Si la difficulté réside dans la question de savoir si la mesure prise par le juge entre ou non dans le champ de ses attributions, il s'agit bien du domaine de l'excès de pouvoir . En revanche, si la difficulté réside dans la question de savoir si le juge, étant resté dans les limites de ses attributions, a correctement ou non mis en oeuvre les règles qu'il devait appliquer, il s'agit non plus du domaine de l'excès de pouvoir, mais de celui de l'erreur de droit.

En l'espèce, les appelants reprochent à l'ordonnance du juge de la mise en état qui a statué sur leur qualité à agir de les avoir déclaré irrecevables en leur action.

Les conditions de l'appel nullité ne sont pas réunies puisque d'une part, l'ordonnance du juge de la mise en état attaquée est susceptible d'un appel immédiat en vertu de l'article 795 du code de procédure civile puisqu'elle a statué sur une fin de non-recevoir et d'autre part, il est reproché une erreur de droit sur l'irrecevabilité des demandes de M. [P], Mme [S] et la SCI Marou 20.

Pas plus , les conditions de l'appel en annulation de droit commun ne sont réunies dès lors que ne sont pas en cause les formalités du jugement prescrites par les articles 447 , 451 , 454 et suivants du code de procédure civile, ni une violation du principe du contradictoire ou la partialité des membres de la composition de jugement.

Aussi, l'erreur de droit qui est invoquée constitue un motif de réformation laquelle n'est pas demandée dans les premières conclusions et dans la déclaration d'appel, il est expressément demandé la nullité du jugement.

En conséquence, l'appel diligenté doit donc être déclaré irrecevable.

La présente cour n'étant pas régulièrement saisie, elle ne peut statuer sur l'omission de statuer invoquée dans les conclusions.
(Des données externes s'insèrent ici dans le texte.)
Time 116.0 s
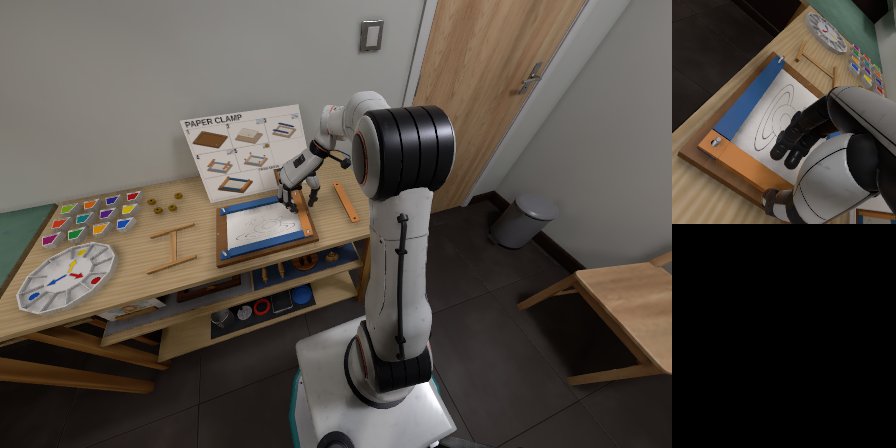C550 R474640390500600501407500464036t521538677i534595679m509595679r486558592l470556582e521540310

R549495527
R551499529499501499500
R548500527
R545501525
L'équité ne commande pas l'allocation en cause d'appel d'une indemnité aux parties sur le fondement de l'article 700 du code de procédure civile .

PAR CES MOTIFS

La cour, statuant publiquement, par arrêt mis à disposition au greffe, contradictoire et en dernier ressort,

DECLARE l'appel interjeté par M. [W] [P], Mme [D] [S], la SCI Marou 20 irrecevable,

y ajoutant,

DIT n'y avoir lieu à une indemnité sur le fondement de l'article 700 du code de procédure civile,

CONDAMNE in solidum M. [W] [P], Mme [D] [S], la SCI Marou 20 aux dépens.

Le présent arrêt a été signé par Mme FAURE, Présidente, et par M. CHARRASSIER-CAHOURS, Greffier, auquel la minute de la décision a été remise par la magistrate signataire.